A set of tools for integration with the Spokestack API in Node.js 
Installation
$ npm install spokestack --save
Features
Spokestack has all the tools you need to build amazing user experiences for speech. Here are some of the features included in node-spokestack:
- Automatic Speech Recognition (ASR): We provide multiple ways to hook up either Spokestack ASR or Google Cloud Speech to your node/express server, including asr functions for one-off ASR requests and websocket server integrations for ASR streaming. Or, use the ASR services directly for more advanced integrations.
- Speech-to-Text: Through the use of our GraphQL API (see below), Spokestack offers multiple ways to generate voice audio from text. Send raw text, speech markdown, or SSML and get back a URL for audio to play in the browser.

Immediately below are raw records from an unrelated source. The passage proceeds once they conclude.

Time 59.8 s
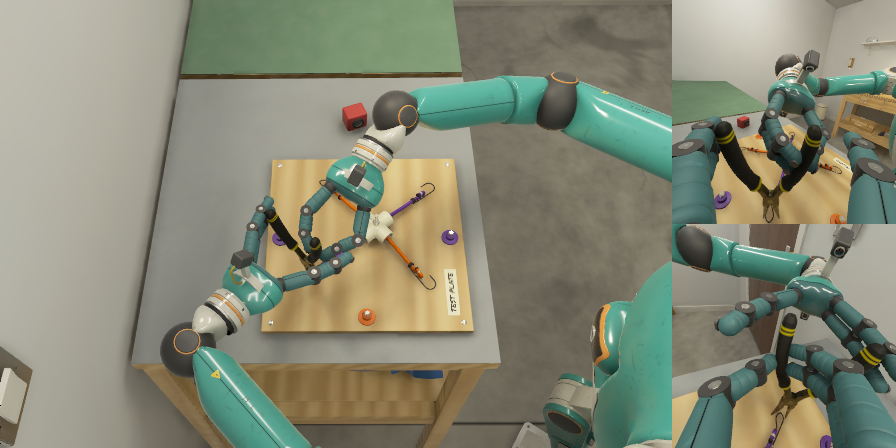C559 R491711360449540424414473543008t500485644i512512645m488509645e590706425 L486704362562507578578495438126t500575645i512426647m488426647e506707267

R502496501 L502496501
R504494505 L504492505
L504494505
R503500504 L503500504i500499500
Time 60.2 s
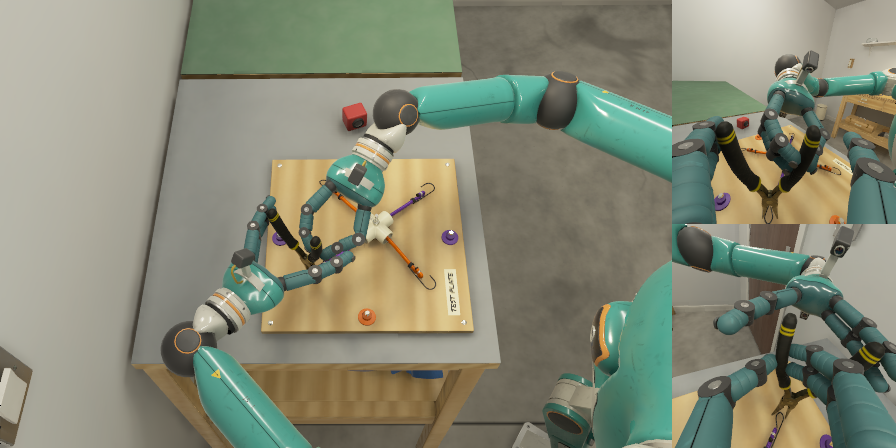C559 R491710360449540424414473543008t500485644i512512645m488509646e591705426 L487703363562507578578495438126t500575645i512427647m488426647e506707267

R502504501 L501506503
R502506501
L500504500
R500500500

- Wake word and Keyword: Wake word and keyword processing are supported through the use of our speech pipeline (see startPipeline). One of the most powerful features we provide is the ability to define and train custom wake word and keyword models directly on spokestack.io. When training is finished, we host the model files for you on a CDN. Pass the CDN URLs to
startPipeline() and the Speech Pipeline will start listening These same models can be used in spokestack-python, spokestack-android, spokestack-ios, and react-native-spokestack. The pipeline uses a web worker in the browser to keep all of the speech processing off the main thread so your UI never gets blocked. NOTE: The speech pipeline (specifically tensorflow's webgl backend) currently only works in Blink browsers (Chrome, Edge, Opera, Vivaldi, Brave, and most Android browsers) as it requires the use of the experimental OffscreenCanvas API. Firefox is close to full support for that API, and we'll look into supporting Firefox when that's available.

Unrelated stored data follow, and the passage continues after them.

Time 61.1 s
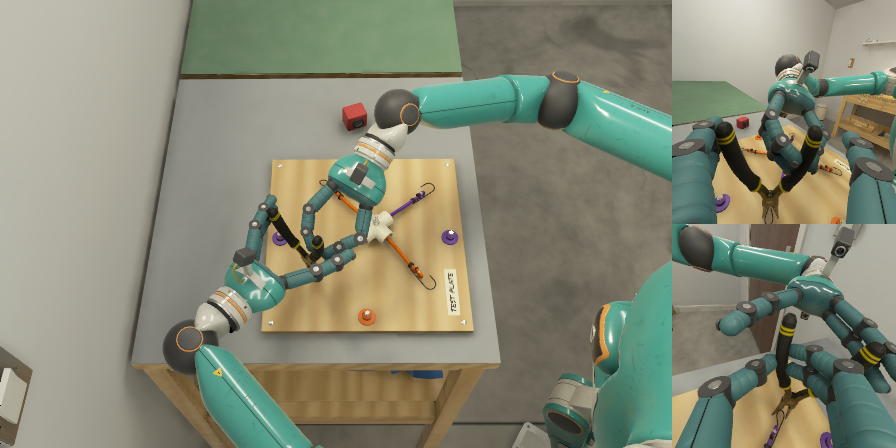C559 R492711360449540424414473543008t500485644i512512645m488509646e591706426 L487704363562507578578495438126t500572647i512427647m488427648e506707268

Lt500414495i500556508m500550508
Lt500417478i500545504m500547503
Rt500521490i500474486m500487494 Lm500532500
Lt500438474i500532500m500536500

- Natural Language Understanding (NLU): The GraphQL API (see below) also provides a way to convert the text from ASR to actionable "intents", or functions that apps can understand. For instance, if a user says, "Find a recipe for chocolate cake", an NLU might return a "SEARCH_RECIPE" intent. To use the NLU, you'll need an NLU model. While we have plans to release an NLU editor, the best way right now to create an NLU model is to use Alexa, DialogFlow, or Jovo and upload the exported model to your Spokestack account. We support exports from all of those platforms.
This repo includes an example app that demonstrates ASR, speech-to-text, and wake word and keyword processing. It also includes a route for viewing live docs (or "introspection") of the Spokestack API (/graphql).
The GraphQL API
Speech-to-text and NLU are available through Spokestack's GraphQL API, which is available at https://api.spokestack.io/v1. It requires Spokestack credentials to access (creating an account is quick and free).
To use the GraphQL API, node-spokestack includes Express middleware to help integrate a proxy into any node/express server. A proxy is necessary to avoid exposing your Spokestack credentials.
The API is used to synthesize text-to-speech using various methods including raw text, speech markdown, and SSML.
It can also be used for NLU classification.

Automatic Speech Recognition (ASR)
ASR is accomplished through the use of a websocket (rather than GraphQL). node-spokestack includes functions to use either Spokestack ASR or Google Cloud Speech, and there are two functions for each platform.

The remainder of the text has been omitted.